Q2-3. Based on slides 5 and 6, it seems like author deduces $A1, A2, A3$ and then concludes $J(f)$ based on $A2$ and $A1$ and doesn't use $A3$. Is that right?
If not: Where is $A3$ used?
If so: Can we use instead $A1$ and $A3$? $A3$ and $A2$?
We just need (A1) and (A2) to conclude about the Fatou set and Julia set of the function $f(z)=z^2$. In detail, let derive from (A1) and (A2) that the Fatou set is the $\mathbb{C} \setminus \{ |z|=1\}$
By (A1), we deduce that $\{ |z| <1\}$ is included in the Fatou set $F_f$ of $f$.
By (A2), we deduce that $\{ |z| >1\}$ is included in the Fatou set.

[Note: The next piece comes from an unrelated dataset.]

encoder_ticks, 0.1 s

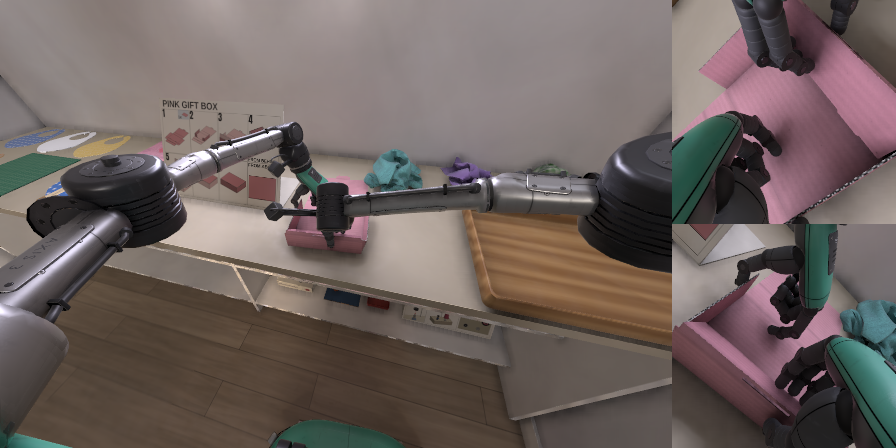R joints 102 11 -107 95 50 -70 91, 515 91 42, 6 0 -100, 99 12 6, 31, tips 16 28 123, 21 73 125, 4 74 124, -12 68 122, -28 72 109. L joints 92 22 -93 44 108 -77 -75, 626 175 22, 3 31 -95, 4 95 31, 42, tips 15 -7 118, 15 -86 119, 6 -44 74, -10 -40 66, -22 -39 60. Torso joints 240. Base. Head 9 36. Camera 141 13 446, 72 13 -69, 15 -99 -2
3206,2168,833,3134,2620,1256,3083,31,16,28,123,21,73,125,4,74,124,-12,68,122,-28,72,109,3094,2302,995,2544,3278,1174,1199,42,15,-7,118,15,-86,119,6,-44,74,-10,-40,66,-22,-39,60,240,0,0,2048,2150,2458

Now suppose that $A=\{|z|<1\} \cup \{|z|>1\} \neq F_f$. Then there exist a point $z_0$ such that $z_0 \in F_f$ and $|z_0|=1$. $z_0 \in F_f$ means that there exist an open neighborhood $U$ of $z_0$ in $A$ such that $\mathcal{F}=\{f^{\circ n}\}$ is normal on $U$. It means that there is a subsequence $\{f^{\circ n_m} \}$ converges locally uniformly to a holomorphic map or diverges from every compact subset of $U$.

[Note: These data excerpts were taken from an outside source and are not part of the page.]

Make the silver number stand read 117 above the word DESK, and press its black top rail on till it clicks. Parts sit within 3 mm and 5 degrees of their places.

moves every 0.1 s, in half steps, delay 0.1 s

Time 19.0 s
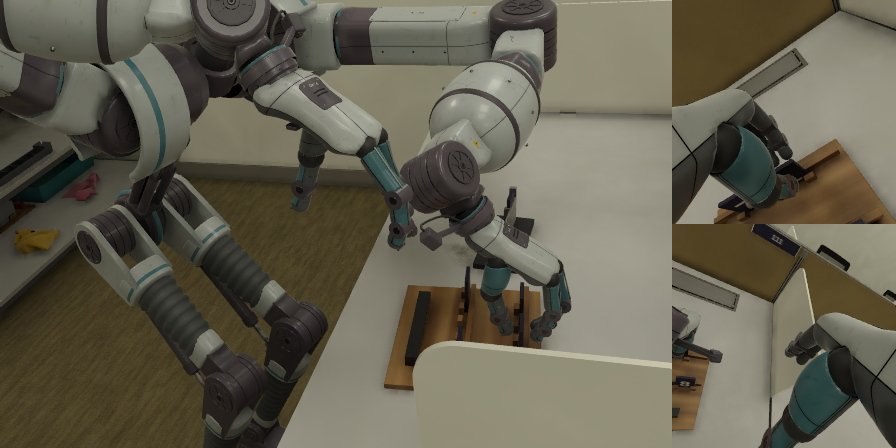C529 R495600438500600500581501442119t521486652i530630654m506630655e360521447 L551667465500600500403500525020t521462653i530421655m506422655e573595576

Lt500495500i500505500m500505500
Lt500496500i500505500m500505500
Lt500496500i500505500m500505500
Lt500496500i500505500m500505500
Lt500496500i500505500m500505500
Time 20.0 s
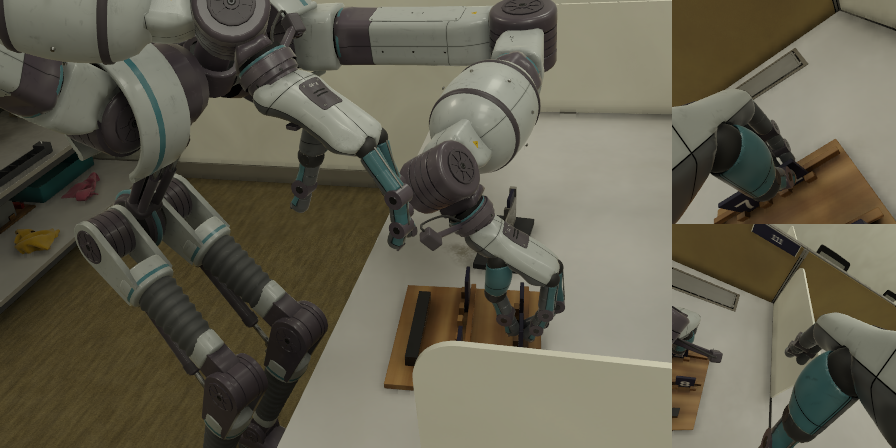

The family $\mathcal{F}$ is normal on $U$ so $\mathcal{F}$ is normal on $V=U \cap \{|z|<1\}$. But $\{f^{\circ n_m}\}$ converges uniformly to $0$ in $V$ so $\{f^{\circ n_m}\}$ can not diverges from every compact subset of $U$. Hence $\{f^{\circ n_m}\}$ converges locally uniformly to a holomorphic map $g$ on $U$.
Then it means that $\{f^{\circ n_m}\}|_{V}$ converges locally uniformly to $g|_V$, hence $g|_V$ is a constant function $0$. It implies that $g$ is constant function on $U$.

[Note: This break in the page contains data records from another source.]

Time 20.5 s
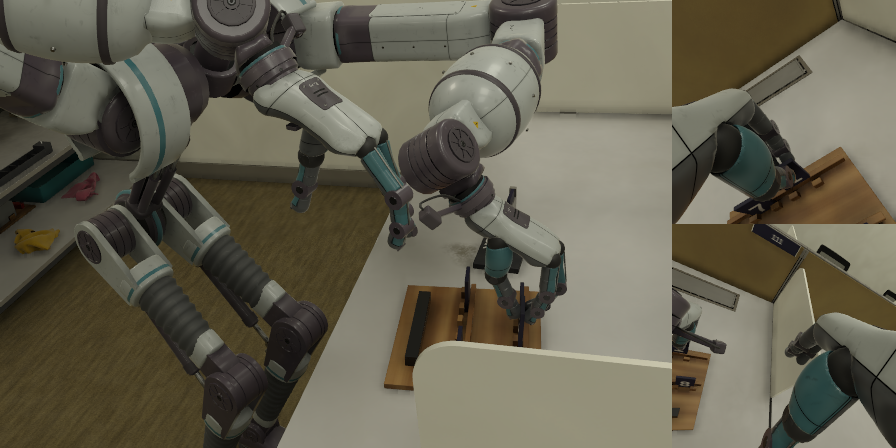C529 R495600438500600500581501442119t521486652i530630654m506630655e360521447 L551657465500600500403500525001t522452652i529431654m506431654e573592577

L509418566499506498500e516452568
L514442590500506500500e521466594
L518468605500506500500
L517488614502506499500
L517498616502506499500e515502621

But it is contradiction because on $U \cap \{|z|>1\}$, $\{f^{\circ n_m}\}$ converges to $\infty$. Then $A=\{|z|<1\} \cup \{|z|>1\}$ is indeed the Fatou set $F_f$.
Actually, this is the general situation for polynomial $P(z)$, when we have the phenomenon of escaping radius. It means there exist an constant $R> 0$ such that $$ |P(z)|>|z|$$ forvery $|z| >R$. Then $$ I_P= \bigcup\limits_{i=0}^{\infty} P^{-i} (\{|z|>R\})$$ is called basin of attraction of $\infty$. Equivalently, we can take $$ K_P=\{z \in \mathbb{C}| P^{\circ n}(z) \, \mbox{is bounded}\}$$ which has name as Filled-in Julia set. Then by the same argument, we can prove that $$J_f =\partial K_P = \partial I_P$$
Another solution: By observing that $$A \subset F_f$$ then $$J_f = \mathbb{C} \setminus F_f \subset \{|z|=1\} = \mathbb{C} \setminus A$$ We prove that $\{|z|=1\} \subset J_f$ and then done. Here (A3) can be used.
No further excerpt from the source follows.